Too bad, then, that even Buffett’s red line has been crossed with the firm’s multimillion-dollar investment in a Brazilian crypto-linked bank. Let’s see how that works out.

Meanwhile, the crypto world continues to display all the mania that makes people lose their minds and their money (and history has warnings aplenty such as the Dutch tulip mania and the South Sea Bubble).

$Trump surged to a peak of over more than $14.5bn in overall market value. It’s now slumped by two thirds

Bitcoin touched a sweat-inducing $109,000 in the run-up to Donald Trump’s inauguration, before sagging to $91,200 as uncertainty grows over the effect of the president’s looming tariff war with the US’s biggest trading partners.
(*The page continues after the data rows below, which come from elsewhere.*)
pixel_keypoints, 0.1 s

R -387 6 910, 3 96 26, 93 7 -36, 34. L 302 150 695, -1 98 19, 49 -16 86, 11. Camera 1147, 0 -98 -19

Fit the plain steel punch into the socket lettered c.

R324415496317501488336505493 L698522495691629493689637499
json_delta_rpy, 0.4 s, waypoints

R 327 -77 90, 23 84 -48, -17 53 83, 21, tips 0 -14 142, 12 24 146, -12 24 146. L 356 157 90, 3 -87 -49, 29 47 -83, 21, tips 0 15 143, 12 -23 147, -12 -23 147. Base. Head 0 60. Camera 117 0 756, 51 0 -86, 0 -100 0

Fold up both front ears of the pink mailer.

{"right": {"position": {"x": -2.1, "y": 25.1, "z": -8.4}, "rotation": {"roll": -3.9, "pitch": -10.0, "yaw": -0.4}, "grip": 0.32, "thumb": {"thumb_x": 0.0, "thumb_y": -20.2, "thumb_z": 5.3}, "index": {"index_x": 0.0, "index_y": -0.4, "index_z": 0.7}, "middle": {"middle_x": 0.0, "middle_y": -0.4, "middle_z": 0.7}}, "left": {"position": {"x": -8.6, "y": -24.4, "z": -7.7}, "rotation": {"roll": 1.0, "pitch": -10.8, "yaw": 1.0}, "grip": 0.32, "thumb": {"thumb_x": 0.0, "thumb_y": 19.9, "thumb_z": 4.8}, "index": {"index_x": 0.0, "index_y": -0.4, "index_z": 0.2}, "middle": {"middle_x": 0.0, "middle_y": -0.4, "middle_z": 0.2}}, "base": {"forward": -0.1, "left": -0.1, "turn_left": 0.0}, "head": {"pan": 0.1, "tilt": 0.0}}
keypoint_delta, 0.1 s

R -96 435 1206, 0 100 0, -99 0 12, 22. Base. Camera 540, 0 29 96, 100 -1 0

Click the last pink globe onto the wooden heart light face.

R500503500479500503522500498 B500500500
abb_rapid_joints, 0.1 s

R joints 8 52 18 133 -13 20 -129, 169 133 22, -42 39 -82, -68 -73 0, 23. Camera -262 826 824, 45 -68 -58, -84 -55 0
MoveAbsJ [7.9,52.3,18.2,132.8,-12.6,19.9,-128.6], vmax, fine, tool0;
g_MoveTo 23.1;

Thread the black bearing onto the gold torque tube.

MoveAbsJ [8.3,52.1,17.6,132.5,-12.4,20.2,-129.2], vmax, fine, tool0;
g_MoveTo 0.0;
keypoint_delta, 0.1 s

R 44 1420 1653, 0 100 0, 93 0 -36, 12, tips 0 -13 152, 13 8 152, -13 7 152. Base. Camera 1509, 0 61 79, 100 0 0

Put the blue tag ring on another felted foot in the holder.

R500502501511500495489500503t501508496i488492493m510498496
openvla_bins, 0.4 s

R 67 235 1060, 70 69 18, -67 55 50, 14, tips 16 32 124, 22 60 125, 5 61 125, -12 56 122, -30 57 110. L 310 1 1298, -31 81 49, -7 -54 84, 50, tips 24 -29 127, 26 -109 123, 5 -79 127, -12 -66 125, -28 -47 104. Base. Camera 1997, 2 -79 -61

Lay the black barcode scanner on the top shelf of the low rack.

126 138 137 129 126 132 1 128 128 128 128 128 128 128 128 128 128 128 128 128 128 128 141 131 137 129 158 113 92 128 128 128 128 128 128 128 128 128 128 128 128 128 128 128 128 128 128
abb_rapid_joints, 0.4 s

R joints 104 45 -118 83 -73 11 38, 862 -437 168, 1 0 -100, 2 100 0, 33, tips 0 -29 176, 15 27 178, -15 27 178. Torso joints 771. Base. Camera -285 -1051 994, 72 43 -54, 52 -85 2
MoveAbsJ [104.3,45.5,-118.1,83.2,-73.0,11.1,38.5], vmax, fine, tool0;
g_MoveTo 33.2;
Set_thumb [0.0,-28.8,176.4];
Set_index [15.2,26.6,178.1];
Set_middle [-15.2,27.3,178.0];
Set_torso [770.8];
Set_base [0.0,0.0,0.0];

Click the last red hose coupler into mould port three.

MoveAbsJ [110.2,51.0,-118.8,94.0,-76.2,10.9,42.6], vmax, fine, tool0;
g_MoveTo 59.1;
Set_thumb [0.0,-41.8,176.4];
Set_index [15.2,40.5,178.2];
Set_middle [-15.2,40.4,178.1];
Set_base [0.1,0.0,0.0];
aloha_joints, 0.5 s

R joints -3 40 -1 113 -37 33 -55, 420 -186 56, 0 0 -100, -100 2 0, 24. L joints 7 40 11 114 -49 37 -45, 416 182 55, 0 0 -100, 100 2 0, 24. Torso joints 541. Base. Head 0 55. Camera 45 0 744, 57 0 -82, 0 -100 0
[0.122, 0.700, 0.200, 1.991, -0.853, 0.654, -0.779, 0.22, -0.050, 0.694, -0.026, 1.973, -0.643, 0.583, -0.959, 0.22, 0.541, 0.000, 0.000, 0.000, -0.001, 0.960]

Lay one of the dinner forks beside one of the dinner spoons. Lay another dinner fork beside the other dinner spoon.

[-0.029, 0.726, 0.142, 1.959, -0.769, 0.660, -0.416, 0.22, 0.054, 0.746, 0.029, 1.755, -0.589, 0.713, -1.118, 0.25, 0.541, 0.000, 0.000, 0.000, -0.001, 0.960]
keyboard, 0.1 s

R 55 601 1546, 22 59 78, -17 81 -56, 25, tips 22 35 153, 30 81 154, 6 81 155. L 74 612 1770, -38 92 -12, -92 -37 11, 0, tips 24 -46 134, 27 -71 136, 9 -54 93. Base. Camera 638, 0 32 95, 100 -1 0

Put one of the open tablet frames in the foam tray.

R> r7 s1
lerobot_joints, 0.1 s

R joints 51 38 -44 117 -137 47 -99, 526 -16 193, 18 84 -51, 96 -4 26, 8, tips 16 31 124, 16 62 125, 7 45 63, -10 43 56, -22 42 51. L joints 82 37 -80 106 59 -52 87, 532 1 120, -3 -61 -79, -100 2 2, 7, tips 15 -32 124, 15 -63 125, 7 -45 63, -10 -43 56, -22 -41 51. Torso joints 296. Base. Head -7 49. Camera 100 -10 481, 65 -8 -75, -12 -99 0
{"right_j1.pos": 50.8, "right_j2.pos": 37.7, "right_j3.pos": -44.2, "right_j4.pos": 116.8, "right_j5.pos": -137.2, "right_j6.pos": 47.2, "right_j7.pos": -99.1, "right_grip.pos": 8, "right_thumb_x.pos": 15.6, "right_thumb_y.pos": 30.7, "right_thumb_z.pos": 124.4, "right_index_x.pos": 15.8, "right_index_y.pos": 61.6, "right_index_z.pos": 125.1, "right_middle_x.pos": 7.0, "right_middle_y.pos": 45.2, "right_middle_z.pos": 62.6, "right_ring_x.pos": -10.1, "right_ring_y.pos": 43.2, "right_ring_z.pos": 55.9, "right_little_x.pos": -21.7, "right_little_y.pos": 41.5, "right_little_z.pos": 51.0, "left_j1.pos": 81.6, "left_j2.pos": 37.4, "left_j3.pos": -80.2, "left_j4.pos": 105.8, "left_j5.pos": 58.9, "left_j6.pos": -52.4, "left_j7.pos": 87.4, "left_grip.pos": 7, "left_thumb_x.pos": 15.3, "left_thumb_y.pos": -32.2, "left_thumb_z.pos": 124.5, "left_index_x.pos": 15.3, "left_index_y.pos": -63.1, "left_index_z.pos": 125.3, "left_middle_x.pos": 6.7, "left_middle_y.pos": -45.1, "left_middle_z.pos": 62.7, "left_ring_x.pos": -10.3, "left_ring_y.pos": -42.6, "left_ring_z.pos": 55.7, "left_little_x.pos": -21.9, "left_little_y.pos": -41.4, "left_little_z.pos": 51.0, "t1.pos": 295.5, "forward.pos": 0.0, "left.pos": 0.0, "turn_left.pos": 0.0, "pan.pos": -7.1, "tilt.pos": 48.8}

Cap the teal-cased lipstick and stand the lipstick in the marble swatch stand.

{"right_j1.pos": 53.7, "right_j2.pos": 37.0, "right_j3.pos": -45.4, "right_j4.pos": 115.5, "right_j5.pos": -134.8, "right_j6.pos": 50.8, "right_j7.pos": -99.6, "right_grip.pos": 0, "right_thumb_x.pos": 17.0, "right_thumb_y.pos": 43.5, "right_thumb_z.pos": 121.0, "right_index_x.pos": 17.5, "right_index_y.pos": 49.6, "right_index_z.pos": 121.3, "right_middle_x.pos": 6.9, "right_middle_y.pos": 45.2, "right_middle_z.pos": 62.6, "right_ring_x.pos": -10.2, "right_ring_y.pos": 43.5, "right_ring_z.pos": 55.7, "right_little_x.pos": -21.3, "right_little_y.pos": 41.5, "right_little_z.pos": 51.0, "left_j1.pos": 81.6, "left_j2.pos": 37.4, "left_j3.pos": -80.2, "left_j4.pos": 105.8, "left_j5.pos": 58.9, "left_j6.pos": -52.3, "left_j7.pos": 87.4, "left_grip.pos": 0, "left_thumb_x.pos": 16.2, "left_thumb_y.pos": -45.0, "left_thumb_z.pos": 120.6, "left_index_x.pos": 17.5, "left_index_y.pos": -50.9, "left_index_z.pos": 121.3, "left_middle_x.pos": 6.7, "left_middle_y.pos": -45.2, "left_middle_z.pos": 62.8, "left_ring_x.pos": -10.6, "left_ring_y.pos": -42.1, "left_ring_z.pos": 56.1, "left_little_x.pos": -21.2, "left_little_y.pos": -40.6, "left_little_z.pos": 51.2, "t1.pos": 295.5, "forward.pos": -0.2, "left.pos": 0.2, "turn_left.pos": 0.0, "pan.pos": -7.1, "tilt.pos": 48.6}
The “coin” is back around $94,000 but some traders see it breaking its $90,000 support and after that, who knows?

Along with the meltdown of other cryptocurrencies, two of the victims of this volatility are Trump and first lady Melania’s own meme coins.

Launched on January 17, $Trump surged to a peak of more than $14.5bn in overall market value two days later. It’s now slumped by two thirds. $Melania, meanwhile, is 50% off its peak after a huge sell-off, Forbes reports.

While meme coins are not actual cryptocurrencies, trading fees around $Trump have reportedly touched the $100m mark in two weeks, according to a Reuters investigation.

Bubbles are wonderful for those who know what they’re doing. For the uninformed rubes, not so much. Just ask the former directors of long-gone Barings Bank who, old guard that they were, didn’t have a clue about derivatives trading and closed their eyes while a rogue trader led the bank off a cliff.